The U.S. Centers for Disease Control & Prevention is warning people not to eat romaine lettuce as officials investigate a new outbreak of E. coli. The outbreak has sickened at least 32 people from 11 states, including 13 who needed to be hospitalized.
“CDC is advising that U.S. consumers not eat any romaine lettuce, and retailers and restaurants not serve or sell any, until we learn more about the outbreak,” the CDC said in a statement Tuesday.
The advice applies to all types of romaine lettuce products including whole heads of romaine, hearts of romaine, and bags and boxes of pre-cut lettuce and salad mixes that contain romaine, including baby romaine, spring mix, and Caesar salad.
No brand names have been identified and no recall was ordered. But officials say anyone who has any type of romaine lettuce in at home should not eat it and should throw it away, even if some of it was already eaten and no one has gotten sick.
“FDA is working on determining the source of the romaine lettuce, but at this time they haven’t been able to identify a single grower or supplier or brand of romaine lettuce,” the CDC’s Laura Gieraltowski told CBS News.
If you don’t know whether the lettuce is romaine or whether a salad mix contains romaine lettuce, the CDC advises discarding it. Drawers and shelves where romaine lettuce was stored should be washed and sanitized.
The outbreak involves a strain of the bacteria called Shiga toxin-producing E. coli O157:H7, which may cause serious illness.
Symptoms of E. coli infection include diarrhea, which can be bloody, severe stomach cramps and vomiting. E. coli infections typically clear up within a week. However, more severe cases can lead to a type of kidney failure called hemolytic uremic syndrome (HUS). One person has developed HUS in the current outbreak.
Canadian health officials have also identified 18 cases in the provinces of Ontario and Quebec where people were infected with the same DNA fingerprint of E. coli O157:H7.
The CDC says the current outbreak is not related to a separate outbreak of five deaths. It was eventually traced to in the Yuma, Arizona growing region., which resulted in similar warnings to avoid romaine lettuce in April and May.
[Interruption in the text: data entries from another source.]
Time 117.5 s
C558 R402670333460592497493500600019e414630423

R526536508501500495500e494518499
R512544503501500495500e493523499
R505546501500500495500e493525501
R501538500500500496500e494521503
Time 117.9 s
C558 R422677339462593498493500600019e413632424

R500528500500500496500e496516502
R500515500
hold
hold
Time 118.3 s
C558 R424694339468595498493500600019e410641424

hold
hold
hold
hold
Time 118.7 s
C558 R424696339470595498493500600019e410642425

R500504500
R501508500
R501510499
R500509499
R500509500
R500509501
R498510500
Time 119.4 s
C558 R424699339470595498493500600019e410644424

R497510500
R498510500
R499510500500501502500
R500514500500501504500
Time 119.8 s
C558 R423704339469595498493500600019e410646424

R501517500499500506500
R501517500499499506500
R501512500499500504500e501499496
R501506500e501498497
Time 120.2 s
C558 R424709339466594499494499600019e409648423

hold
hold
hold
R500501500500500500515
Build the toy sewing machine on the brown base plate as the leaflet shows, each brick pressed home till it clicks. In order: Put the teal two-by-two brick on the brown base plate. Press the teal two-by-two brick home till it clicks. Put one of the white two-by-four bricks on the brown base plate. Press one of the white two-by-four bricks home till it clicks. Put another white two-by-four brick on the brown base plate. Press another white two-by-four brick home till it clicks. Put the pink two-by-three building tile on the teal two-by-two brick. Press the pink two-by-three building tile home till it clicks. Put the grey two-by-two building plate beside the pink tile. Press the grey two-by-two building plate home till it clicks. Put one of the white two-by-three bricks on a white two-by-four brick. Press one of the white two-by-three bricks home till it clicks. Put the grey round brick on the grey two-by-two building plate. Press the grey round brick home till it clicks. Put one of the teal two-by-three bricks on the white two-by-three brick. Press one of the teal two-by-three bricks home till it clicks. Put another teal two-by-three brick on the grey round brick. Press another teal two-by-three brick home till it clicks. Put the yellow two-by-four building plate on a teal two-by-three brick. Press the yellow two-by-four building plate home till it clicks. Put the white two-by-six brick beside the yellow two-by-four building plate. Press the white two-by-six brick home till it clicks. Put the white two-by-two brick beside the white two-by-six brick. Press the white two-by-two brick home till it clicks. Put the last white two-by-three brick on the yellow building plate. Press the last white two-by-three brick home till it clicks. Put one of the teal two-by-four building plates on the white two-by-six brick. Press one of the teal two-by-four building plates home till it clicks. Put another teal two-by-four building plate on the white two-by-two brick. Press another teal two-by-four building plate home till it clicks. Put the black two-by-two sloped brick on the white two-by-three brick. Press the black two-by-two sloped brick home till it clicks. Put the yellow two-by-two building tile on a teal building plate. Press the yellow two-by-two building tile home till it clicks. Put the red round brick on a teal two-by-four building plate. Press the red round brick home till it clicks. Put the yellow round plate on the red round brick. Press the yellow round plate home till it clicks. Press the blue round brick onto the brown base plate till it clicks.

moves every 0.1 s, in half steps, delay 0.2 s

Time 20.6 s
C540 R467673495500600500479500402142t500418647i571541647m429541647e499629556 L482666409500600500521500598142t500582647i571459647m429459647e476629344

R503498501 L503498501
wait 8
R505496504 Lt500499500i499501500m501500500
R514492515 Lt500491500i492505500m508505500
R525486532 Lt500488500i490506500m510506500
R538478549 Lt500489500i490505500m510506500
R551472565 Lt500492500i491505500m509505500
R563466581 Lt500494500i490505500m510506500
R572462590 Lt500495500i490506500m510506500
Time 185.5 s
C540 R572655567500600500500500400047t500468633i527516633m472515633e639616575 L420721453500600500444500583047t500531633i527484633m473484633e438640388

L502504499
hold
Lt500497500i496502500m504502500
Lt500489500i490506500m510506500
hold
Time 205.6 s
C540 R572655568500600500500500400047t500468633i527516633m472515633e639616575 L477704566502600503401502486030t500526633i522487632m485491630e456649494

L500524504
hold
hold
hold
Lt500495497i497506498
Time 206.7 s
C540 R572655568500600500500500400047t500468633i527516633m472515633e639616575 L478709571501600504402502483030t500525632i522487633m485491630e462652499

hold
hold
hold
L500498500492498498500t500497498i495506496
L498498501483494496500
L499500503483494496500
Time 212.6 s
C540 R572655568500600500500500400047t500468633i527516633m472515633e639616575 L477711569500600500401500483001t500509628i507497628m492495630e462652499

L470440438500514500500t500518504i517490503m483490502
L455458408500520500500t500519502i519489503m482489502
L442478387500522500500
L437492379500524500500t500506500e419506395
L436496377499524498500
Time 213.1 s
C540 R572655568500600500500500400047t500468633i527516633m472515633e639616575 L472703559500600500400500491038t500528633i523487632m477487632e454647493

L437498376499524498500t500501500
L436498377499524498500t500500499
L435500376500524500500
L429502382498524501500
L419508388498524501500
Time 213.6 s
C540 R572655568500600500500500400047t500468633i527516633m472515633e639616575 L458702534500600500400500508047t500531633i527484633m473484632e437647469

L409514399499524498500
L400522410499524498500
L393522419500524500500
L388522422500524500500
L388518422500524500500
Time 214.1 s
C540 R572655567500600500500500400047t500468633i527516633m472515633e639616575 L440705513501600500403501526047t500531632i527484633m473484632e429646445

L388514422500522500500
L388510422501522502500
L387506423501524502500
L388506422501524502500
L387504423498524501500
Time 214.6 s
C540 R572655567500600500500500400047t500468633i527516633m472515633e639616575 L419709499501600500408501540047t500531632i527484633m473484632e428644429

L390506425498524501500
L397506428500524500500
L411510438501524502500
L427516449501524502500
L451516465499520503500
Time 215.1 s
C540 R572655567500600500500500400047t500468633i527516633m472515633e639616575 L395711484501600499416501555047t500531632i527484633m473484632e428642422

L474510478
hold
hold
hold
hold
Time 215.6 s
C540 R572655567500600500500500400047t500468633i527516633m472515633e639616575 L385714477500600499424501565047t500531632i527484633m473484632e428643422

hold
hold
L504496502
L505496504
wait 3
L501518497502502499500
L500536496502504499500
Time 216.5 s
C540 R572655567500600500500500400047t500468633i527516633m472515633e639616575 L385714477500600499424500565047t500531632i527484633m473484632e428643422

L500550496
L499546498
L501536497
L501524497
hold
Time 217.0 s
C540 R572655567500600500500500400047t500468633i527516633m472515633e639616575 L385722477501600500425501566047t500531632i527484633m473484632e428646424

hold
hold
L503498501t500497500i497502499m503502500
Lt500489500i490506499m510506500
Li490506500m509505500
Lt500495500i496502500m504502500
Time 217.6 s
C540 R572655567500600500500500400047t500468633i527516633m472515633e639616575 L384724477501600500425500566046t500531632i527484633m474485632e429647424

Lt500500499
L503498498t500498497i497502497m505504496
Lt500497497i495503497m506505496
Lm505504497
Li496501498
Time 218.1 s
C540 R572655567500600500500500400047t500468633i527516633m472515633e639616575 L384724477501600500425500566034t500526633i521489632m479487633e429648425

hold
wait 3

That outbreak, which sickened more than 200 people, was blamed for
- By ASHLEY WELCH © 2018 CBS Interactive Inc. All Rights Reserved.
From the CDC website:
CDC is advising consumers, restaurants, and retailers not to eat, serve, or sell any romaine lettuce as it investigates an outbreak of E. coli O157:H7 infections linked to romaine.
- CDC, public health and regulatory officials in several states and Canada, and the U.S. Food and Drug Administration are investigating a multistate outbreak of E. coli O157:H7 infections.
- Thirty-two illnesses have been reported from 11 states, including 13 people who have been hospitalized. One person developed hemolytic uremic syndrome, a type of kidney failure. No deaths have been reported.
- Epidemiologic evidence from the United States and Canada indicates that romaine lettuce is a likely source of the outbreak.
- Illnesses started on dates ranging from October 8, 2018 to October 31, 2018.
- Ill people in this outbreak were infected with E. coli bacteria with the same DNA fingerprint as the E. coli strain isolated from ill people in a 2017 outbreak linked to leafy greens in the United States and to romaine lettuce in Canada. The current outbreak is not related to a recent multistate outbreak of E. coli O157:H7 infections linked to romaine lettuce.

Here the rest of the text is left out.